Wednesday, October 12, 2005


Yesterday a weeknight dinner at home turned into an improvised musical serata.

Walking home, thinking about the artichokes I’d cleaned and left in the fridge in lemon juice and water, I had a great idea of what to do with them. I remembered reading a recipe from Chez Panisse in which shavings of raw artichoke hearts and fennel were tossed with olive oil, lemon, and garnished with shaved parmesan. The question was then – how to use that idea of combined flavors to make a more substantial main course. So I stopped off at the market and picked up a fennel bulb, chicken thighs, and a bottle of Nebbiolo (for drinking).
I halved the chicken thighs (3 enormous ones), salt and peppered, and browned them well in olive oil, skin side down first so that it got nicely crisped and cooked some of the fat out. The chicken doesn’t have to be cooked entirely through, but getting the outsides browned is important for the flavor. Removed the chicken to a plate and drained the excess fat from the pan, then added 6 chopped artichokes.
The artichokes were little ones, not quite babies, but on the small side. I’d stripped them of all the tough outer leaves, more or less removing all green; aggressively peeled and trimmed the bases and stems; then quartered them and removed the chokes. For this dish, I left the quartered blossoms intact and chopped the stems.
I let the artichokes sauté a minute on their own, then added the fennel, chopped coarsely, and a chopped onion. I sweated all these ingredients over a high flame until they were starting to brown, then lowered the heat to medium and nested the chicken in the vegetables, grabbed a lemon half that was sitting on the counter and squeezed it over the pan, added about a half cup of water, then generously poured some white wine we had in the fridge in as well. Covered the pan to let the flavors meld and to let everything finish cooking. Chopped fennel fronds and added them as an herb. I checked every few minutes to stir, control the amount of liquid, taste (it needed several doses of salt and wine, I thought, though at the end I felt perhaps I’d overdone the wine a tiny bit). Finally, I uncovered the pan when the artichokes were cooked and reduced the liquid in the pan to nil.
This was excellent!
Some possible variations: add black olives, use different liquids (squeezing in an orange would be interesting, though I’d do that without the artichokes I think – reminiscent of a fennel orange salad), use other meats like rabbit or duck or sausage or a combination, start the vegetables off with pancetta and use red wine…. The basic method isn’t anything special, but offers interesting possibilities for combining ingredients.

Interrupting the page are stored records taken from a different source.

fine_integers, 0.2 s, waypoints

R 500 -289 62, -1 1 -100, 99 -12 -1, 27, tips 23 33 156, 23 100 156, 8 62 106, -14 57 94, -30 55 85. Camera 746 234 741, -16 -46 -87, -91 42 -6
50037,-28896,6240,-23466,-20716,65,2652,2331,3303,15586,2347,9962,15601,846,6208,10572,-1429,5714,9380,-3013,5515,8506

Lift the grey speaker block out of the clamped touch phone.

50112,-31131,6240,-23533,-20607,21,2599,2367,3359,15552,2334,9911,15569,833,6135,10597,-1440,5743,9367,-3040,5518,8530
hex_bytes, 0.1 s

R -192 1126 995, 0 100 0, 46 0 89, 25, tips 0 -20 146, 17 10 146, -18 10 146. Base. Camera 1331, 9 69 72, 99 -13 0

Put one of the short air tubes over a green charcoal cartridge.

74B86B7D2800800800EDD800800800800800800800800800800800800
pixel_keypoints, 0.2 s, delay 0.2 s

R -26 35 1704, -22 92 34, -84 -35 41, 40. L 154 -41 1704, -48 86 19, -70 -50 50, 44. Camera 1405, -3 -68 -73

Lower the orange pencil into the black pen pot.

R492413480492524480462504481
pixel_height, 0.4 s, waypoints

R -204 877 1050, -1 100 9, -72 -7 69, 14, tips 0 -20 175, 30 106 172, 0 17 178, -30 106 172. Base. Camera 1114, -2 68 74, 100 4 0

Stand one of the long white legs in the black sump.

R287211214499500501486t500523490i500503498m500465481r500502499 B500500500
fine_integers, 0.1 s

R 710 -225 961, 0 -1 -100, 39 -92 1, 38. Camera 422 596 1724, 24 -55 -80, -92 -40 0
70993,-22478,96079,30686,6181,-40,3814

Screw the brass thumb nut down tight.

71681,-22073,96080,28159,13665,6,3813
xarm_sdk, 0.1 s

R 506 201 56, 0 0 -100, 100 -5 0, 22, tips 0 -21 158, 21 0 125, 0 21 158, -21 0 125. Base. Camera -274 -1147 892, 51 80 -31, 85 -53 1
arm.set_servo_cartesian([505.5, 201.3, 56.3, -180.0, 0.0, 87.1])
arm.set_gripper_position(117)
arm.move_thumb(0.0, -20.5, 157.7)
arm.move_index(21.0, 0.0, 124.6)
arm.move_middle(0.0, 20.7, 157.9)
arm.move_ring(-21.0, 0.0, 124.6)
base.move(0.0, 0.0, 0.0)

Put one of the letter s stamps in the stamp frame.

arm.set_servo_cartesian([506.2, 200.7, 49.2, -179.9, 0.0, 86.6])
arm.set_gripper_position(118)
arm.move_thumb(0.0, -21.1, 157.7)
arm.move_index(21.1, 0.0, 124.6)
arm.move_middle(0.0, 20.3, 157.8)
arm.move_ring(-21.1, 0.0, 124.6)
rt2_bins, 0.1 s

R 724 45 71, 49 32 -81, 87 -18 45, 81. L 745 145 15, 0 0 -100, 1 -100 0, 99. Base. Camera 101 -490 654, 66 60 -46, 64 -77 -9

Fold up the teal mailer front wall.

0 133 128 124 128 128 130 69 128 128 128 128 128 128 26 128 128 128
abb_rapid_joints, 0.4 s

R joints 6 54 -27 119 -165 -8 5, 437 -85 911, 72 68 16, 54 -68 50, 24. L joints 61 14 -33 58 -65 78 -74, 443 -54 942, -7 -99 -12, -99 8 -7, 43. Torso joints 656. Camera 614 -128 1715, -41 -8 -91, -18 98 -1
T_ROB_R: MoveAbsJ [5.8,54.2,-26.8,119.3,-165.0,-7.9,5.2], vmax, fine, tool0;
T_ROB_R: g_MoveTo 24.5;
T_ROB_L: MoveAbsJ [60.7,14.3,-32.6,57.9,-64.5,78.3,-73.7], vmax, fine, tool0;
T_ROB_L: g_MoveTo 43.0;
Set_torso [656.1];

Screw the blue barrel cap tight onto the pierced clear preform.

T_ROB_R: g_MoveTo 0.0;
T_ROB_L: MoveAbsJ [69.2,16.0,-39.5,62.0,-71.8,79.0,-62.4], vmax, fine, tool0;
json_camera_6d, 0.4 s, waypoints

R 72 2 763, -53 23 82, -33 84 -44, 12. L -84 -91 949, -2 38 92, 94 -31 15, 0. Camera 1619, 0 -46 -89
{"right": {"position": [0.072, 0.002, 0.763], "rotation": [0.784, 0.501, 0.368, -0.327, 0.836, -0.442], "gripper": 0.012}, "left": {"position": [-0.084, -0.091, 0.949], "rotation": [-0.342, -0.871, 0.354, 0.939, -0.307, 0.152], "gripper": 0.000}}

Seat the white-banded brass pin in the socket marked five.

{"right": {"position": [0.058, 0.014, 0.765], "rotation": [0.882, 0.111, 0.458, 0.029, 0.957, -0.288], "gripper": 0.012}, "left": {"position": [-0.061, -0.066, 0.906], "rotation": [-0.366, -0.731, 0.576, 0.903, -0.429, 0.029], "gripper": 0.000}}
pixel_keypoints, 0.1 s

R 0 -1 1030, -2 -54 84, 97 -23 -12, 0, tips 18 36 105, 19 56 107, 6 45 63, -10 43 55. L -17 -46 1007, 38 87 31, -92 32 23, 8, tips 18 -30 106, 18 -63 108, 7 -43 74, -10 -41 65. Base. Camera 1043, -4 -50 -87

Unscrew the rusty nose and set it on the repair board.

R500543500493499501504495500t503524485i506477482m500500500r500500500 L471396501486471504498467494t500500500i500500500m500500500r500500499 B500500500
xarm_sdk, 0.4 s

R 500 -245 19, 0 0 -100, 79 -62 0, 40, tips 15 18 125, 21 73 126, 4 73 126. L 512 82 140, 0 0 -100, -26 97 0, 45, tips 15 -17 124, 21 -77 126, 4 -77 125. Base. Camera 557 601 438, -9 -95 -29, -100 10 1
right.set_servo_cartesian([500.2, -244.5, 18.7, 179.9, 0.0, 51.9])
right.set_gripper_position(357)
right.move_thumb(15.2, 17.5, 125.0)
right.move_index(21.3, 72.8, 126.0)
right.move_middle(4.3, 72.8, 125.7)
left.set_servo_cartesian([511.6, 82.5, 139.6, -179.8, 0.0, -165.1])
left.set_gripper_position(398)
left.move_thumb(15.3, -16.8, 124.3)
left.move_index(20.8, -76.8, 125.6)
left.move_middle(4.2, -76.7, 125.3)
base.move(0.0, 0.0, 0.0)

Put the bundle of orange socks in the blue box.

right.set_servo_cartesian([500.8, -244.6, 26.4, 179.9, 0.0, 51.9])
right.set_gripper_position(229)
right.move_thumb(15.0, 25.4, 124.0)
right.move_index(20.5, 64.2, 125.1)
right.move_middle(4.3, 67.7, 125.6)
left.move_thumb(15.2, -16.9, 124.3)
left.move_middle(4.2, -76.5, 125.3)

Marta and I sat and enjoyed this at a very leisurely pace, talking and laughing; when her sister and friend came back from what was supposed to be a trip to the movies, “Bolognesi deficienti!…cretini…maleducati…”. They couldn’t find the cinema and couldn’t get intelligible directions from anyone they met. They quieted down and polished off huge portions of the braised chicken and artichokes, finishing the remaining ¾ and wiping the pan clean with bread. Then they got giggly. Then Marta and I got giggly. Then Marta’s friend Stefano came and entertained us further.

Marta’s sister Giulia is studying piano at an important conservatory – conversation turned to music and after some convincing, Marta brought out the accordion to play for us. Then out came the bongos to accompany. Then another drum from a corner of my room. Then improvised percussion on pots and pans, tin cans and keys, spoons, sticks and CD covers. Needless to say, we made a tremendous racket in the kitchen until 11pm, when Marta wisely insisted we stop for the sake of neighbors. Instead of stopping, we took our new band to Piazza Maggiore, where you’ll often find kids or gypsies or drunken troupes of merry-makers on musical romps. The procession there, armed with our makeshift percussion section, was more fun than I’ve had playing music in ages. We marched through narrow streets and under porticoes, to encouraging cheers from the windows above or to clucks of disapproving little widows, stomping on metal plates in the sidewalk to punctuate our beats, banging on street signs, inciting spontaneous singing by passersby. We played briefly at Piazza Maggiore, then regrouped to march to another friend’s house where all the inhabitants are musicians. They have a keyboard and guitars and another kitchen full of potential instruments, which we incorporated, to the dismay of their neighbors. We played without intervention for an hour or so, until the lady across the street caught someone’s eye and we quieted down a minute to hear her. “You all are wonderful…” she began, and knowing that a “but” was coming we all interjected “OH! Grazie, signora!” and recommenced a afro-cuban jazz piece we were enjoying. But eventually she did get us to close the windows and mute the drums, promising free plates of tortellini to us if we stopped by the address she shouted out the window.

We finally, around 1:30 am, calmed down to listen to the resident and guest pianists play Ravel and Bach. They played musical chairs, trading off one person playing a movement of a piece, then another person the next. It’s marvelous to hear great musicians even if they’re messing around jamming on the Tetris themesong while I play a tin can with a spoon. Well worth the lost sleep.